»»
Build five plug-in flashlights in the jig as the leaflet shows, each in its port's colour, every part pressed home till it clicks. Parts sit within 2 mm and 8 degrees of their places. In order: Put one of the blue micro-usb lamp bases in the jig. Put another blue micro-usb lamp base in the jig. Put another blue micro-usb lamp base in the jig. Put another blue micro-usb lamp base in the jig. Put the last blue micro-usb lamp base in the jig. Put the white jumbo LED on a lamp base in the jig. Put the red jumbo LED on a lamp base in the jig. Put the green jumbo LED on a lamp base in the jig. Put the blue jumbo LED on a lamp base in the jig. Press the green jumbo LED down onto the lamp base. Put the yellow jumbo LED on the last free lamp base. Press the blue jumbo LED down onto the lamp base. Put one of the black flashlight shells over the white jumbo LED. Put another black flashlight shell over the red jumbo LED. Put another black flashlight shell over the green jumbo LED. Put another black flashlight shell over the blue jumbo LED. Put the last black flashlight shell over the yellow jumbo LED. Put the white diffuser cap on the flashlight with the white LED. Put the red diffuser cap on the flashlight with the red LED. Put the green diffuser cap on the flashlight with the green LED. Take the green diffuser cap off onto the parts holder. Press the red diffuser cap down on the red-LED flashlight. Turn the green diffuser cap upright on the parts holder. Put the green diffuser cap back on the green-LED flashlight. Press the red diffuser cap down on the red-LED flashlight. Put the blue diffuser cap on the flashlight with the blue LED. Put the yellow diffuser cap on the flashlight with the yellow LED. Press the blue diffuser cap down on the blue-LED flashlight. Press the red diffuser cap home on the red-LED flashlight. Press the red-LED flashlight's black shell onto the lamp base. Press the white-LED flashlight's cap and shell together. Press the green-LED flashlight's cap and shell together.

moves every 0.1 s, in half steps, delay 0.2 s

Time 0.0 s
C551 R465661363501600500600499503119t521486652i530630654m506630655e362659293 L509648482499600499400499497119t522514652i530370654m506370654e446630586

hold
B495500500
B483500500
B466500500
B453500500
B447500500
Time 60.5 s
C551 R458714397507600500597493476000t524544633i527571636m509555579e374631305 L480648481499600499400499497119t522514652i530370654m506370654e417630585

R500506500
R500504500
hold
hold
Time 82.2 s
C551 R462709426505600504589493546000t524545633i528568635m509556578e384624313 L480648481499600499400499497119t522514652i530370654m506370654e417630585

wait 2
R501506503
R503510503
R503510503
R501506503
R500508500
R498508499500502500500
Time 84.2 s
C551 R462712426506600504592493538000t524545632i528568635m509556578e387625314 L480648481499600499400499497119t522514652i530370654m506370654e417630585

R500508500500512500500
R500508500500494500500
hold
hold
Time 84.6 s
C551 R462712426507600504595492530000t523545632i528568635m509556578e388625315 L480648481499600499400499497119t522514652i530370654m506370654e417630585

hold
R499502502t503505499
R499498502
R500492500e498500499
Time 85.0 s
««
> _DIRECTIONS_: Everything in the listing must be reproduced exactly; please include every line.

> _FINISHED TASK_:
Build five plug-in flashlights in the jig as the leaflet shows, each in its port's colour, every part pressed home till it clicks. Parts sit within 2 mm and 8 degrees of their places. In order: Put one of the blue micro-usb lamp bases in the jig. Put another blue micro-usb lamp base in the jig. Put another blue micro-usb lamp base in the jig. Put another blue micro-usb lamp base in the jig. Put the last blue micro-usb lamp base in the jig. Put the white jumbo LED on a lamp base in the jig. Put the red jumbo LED on a lamp base in the jig. Put the green jumbo LED on a lamp base in the jig. Put the blue jumbo LED on a lamp base in the jig. Press the green jumbo LED down onto the lamp base. Put the yellow jumbo LED on the last free lamp base. Press the blue jumbo LED down onto the lamp base. Put one of the black flashlight shells over the white jumbo LED. Put another black flashlight shell over the red jumbo LED. Put another black flashlight shell over the green jumbo LED. Put another black flashlight shell over the blue jumbo LED. Put the last black flashlight shell over the yellow jumbo LED. Put the white diffuser cap on the flashlight with the white LED. Put the red diffuser cap on the flashlight with the red LED. Put the green diffuser cap on the flashlight with the green LED. Take the green diffuser cap off onto the parts holder. Press the red diffuser cap down on the red-LED flashlight. Turn the green diffuser cap upright on the parts holder. Put the green diffuser cap back on the green-LED flashlight. Press the red diffuser cap down on the red-LED flashlight. Put the blue diffuser cap on the flashlight with the blue LED. Put the yellow diffuser cap on the flashlight with the yellow LED. Press the blue diffuser cap down on the blue-LED flashlight. Press the red diffuser cap home on the red-LED flashlight. Press the red-LED flashlight's black shell onto the lamp base. Press the white-LED flashlight's cap and shell together. Press the green-LED flashlight's cap and shell together.

moves every 0.1 s, in half steps, delay 0.2 s

Time 0.0 s
C551 R465661363501600500600499503119t521486652i530630654m506630655e362659293 L509648482499600499400499497119t522514652i530370654m506370654e446630586

hold
B495500500
B483500500
B466500500
B453500500
B447500500
Time 60.5 s
C551 R458714397507600500597493476000t524544633i527571636m509555579e374631305 L480648481499600499400499497119t522514652i530370654m506370654e417630585

R500506500
R500504500
hold
hold
Time 82.2 s
C551 R462709426505600504589493546000t524545633i528568635m509556578e384624313 L480648481499600499400499497119t522514652i530370654m506370654e417630585

wait 2
R501506503
R503510503
R503510503
R501506503
R500508500
R498508499500502500500
Time 84.2 s
C551 R462712426506600504592493538000t524545632i528568635m509556578e387625314 L480648481499600499400499497119t522514652i530370654m506370654e417630585

R500508500500512500500
R500508500500494500500
hold
hold
Time 84.6 s
C551 R462712426507600504595492530000t523545632i528568635m509556578e388625315 L480648481499600499400499497119t522514652i530370654m506370654e417630585

hold
R499502502t503505499
R499498502
R500492500e498500499
Time 85.0 s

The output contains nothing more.